Let’s continue to ignore the other random variables that affect a project’s length, and focus on this “unpredictable daily schedule” variable in particular, because, I have been collecting data about the unpredictability of my schedule…

…and we can use that data, to know how much of an effect it has on the inaccuracy of my estimates!

Recording my data

For the past 14 months, I have recorded and categorized where my time is going, for every minute of my day at work.

Here is an example: an actual day!

The day is segmented into parts, and each part’s minutes are put into one of six categories. Most of the categories are not important to this article, but I’ll quickly explain them, for the interested.

If I’m doing something I think is important, but isn’t my “Main Project”, then I’ll put those minutes into the “Important Stuff” column. If I’m doing something for corporate, like a survey or an all-hands meeting, those minutes are added to the “Corporate” column. If the time is spent on something someone wants me to do but I kind of think it is waste, like most meetings, that’s in the “Meh Stuff” category. “Lunch” is lunch. Anything else like walking around, warming up my cold hands, or socializing, is in the “Other” category.

So, looks like I was a bit of an introvert on July 16, and my hands were not that cold. Very unusual–my hands are usually freezing.

Our main concern in this article is the time spent in the “Main Project” category. On July 16, looks like I spent about 225 minutes on my main project.

It just so happens that, for me, 225 minutes is pretty close to normal. Looking across all the days I have recorded so far, the average time spent on my main project each day, is 200 minutes (which is, 3 hours and 20 minutes).

By the way, what do I mean by “Main Project”? On my team, each developer typically has an assigned “Main Project” that they are working on, and giving a lot of estimates for, but the developer typically has other responsibilities like production support, maintenance/upkeep tasks, meetings, etc.

The variance of my schedule

So, my average time spent on my main project each day, is 200 minutes.

But it’s the nature of my job that it actually varies a lot from 200 minutes. It is often not anywhere near 200 minutes.

A great way to visualize this variance is a histogram. This is a bar graph where we put each day into a bucket: we count all the days where I got 0–50 minutes of work done, that’ll be the 0–50 bar on the bar graph. Then we count all the days where I got 50–100 minutes of work done, that’ll be the next bar on the bar graph. And so on.

Here is that histogram:

It’s very random looking, a lot of variance. But, you can see a central tendency around 275 minutes, with thick tails to the left and right. My actual mean is 200, not 275 minutes.
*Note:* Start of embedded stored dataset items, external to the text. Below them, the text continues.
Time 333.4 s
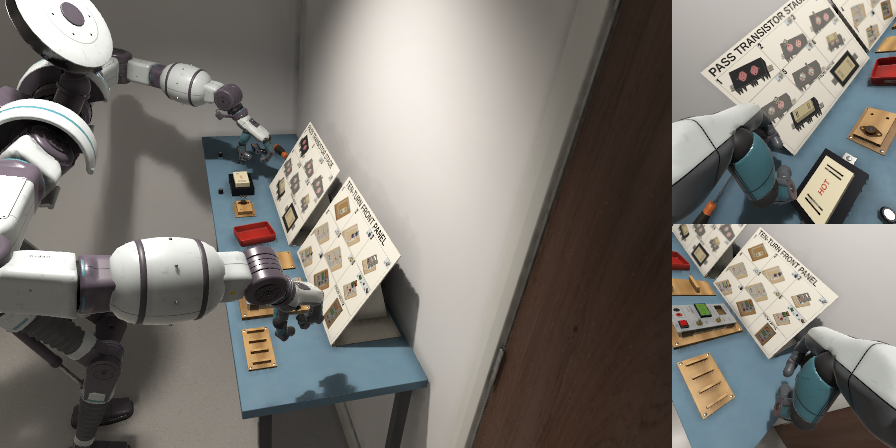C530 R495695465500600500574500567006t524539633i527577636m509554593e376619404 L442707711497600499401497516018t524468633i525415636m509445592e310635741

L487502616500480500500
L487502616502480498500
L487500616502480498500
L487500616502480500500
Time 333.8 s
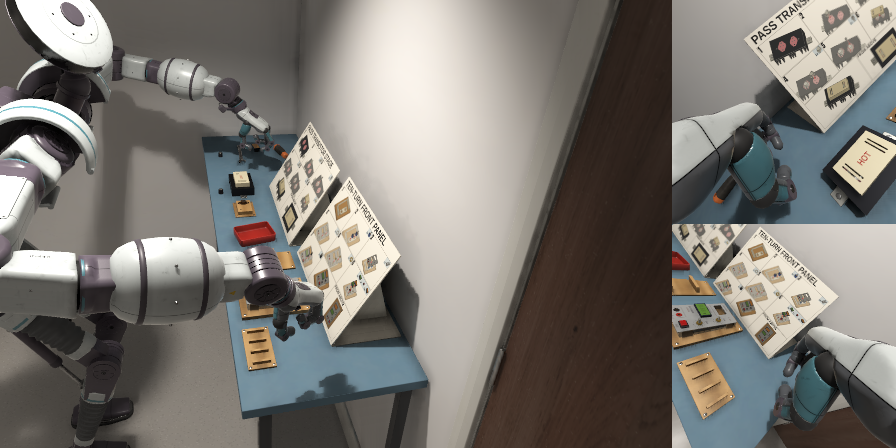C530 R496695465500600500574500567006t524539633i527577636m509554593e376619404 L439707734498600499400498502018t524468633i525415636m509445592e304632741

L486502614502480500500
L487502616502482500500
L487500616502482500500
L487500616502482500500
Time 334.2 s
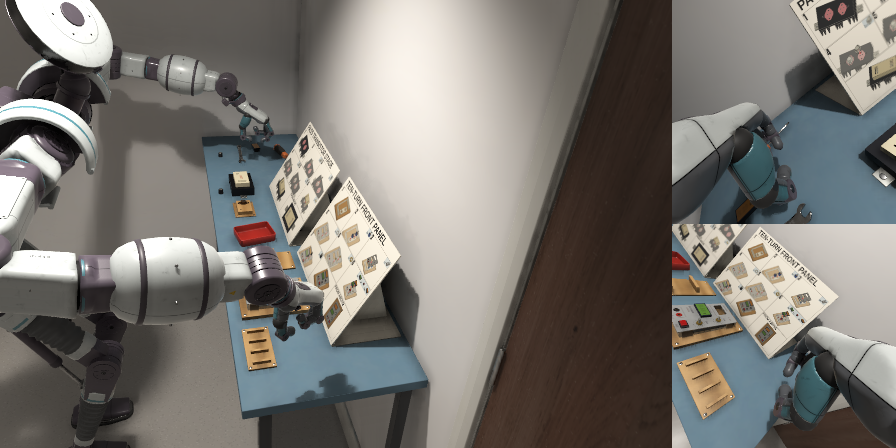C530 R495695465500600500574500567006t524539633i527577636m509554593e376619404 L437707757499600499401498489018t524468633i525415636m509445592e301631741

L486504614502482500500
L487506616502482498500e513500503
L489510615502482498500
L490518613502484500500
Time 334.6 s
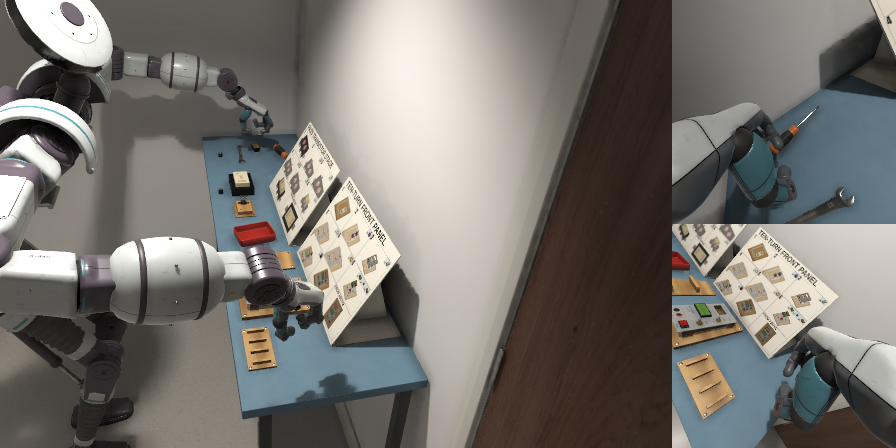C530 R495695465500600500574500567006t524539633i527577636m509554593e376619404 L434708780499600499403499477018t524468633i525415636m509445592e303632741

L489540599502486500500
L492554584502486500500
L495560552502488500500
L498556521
There are more details about how the data was collected, in the appendix of this article.

I only have data about myself, of course, but I’m very curious about other developers. Are there developers with little variance, and each day they work on their main project consistently close to some average?

Until I started collecting data, I thought I was one of those developers. But it turns out, I am not. And if you think you are, maybe you aren’t either. In fact, maybe yours has even more variance! It’s hard to know. I look at developers around me, and suspect that about half of them probably have more unpredictable schedules!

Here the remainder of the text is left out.